Ela pode ser as costas
fortes e a fornecedora de costas fortes, a mais versátil e valiosa
empregada que há.
Os
homens, por outro lado, tinham de provar seu valor a fim de manter
seu emprego. O valor deles à companhia repousava em cumprir tarefas
específicas para que mulheres não precisassem fazê-las, e em serem
valorosos colaboradores de projeto que tinham de conquistar seu
direito de trabalhar com as mulheres deste modo. Homens que não
agiam “como homens” eram Menos que Homens. Do mesmo modo, eram
Menos que Mulheres. Eles eram incapazes de fazerem um trabalho
completo, qualquer que fosse ele, então não havia valor algum neles
demonstrarem características femininas sem que tivessem um útero
que viesse com elas a tiracolo.
E
a esse ponto, a companhia, por uma questão de sua própria
solvência, iria vigorosamente “retreiná-los”, ou então lhes
dar a carta de demissão. Não é que a masculinidade seja “melhor
que” a feminilidade. É que a masculinidade tem sido sempre
extremamente limitada em suas permutações úteis e produtivas,
enquanto a feminilidade é simplesmente menos limitada. O feminino
essencial pode apenas ser adicionado para ganhar valor, enquanto o
masculino essencial pode apenas ser subtraído para perdê-lo.
Muitas
mulheres têm sido capazes de completamente abandonar seu feminino
essencial – sua função primária – e ainda reter status como
seres humanos completos com valor à sociedade, mas os homens
simplesmente não podem fazer o mesmo. Quando eles abandonam a
masculinidade, eles jogam fora tudo o que faz suas vidas valerem a
pena para qualquer um que não eles mesmos.
É
possível mudar isso? Talvez. O mesmo progresso social, biológico e
econômico que tem permitido às mulheres que deixem de lado sua
essência feminina e ainda retenham algum valor para nossa sociedade
em evolução deveria certamente fazer o mesmo para os homens.

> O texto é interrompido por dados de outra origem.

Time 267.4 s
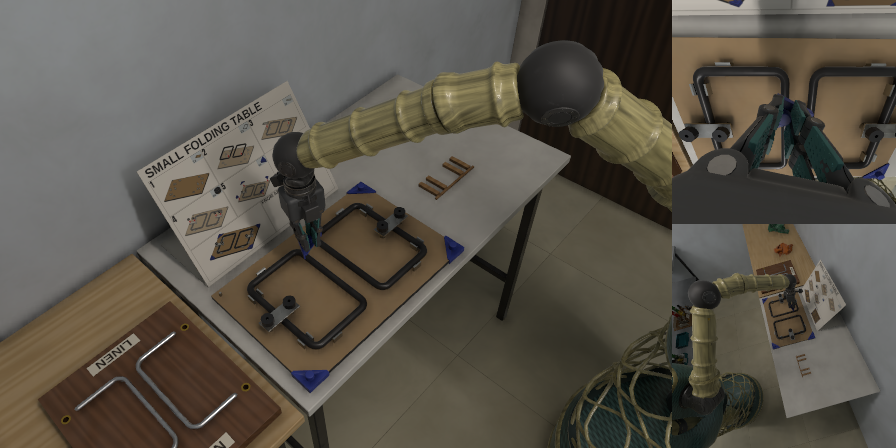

Existem mais papeis – e significativos! - disponíveis para todo
mundo agora que os antigos papeis “primários” estão se tornando
menos importantes para a “corporação”, e os homens fazem parte
desse “todo mundo”. Mas enquanto as mulheres não estiverem
dispostas a incorporar totalmente esses novos papeis, elas vão
querer prender os homens aos seus papeis antigos. E a dinâmica, ao
longo da história, tem sido sobre os homens colocando as mulheres –
sua segurança, provisão e conforto – antes de si mesmos. Por
conta disso, a estrada da verdadeira liberação de seus papeis de
gênero para os homens vai ser muito mais turbulenta que a das
mulheres tem sido.
Publicação original:
Notas de Tradução:
1 - Maria purpurina é um neologismo (de Maria, nome genérico de mulher, e purpurina) e é usado para se referir a uma mulher heterossexual que se associa exclusivamente com homens homossexuais ou bissexuais, ou mulheres cujos melhores amigos são gays.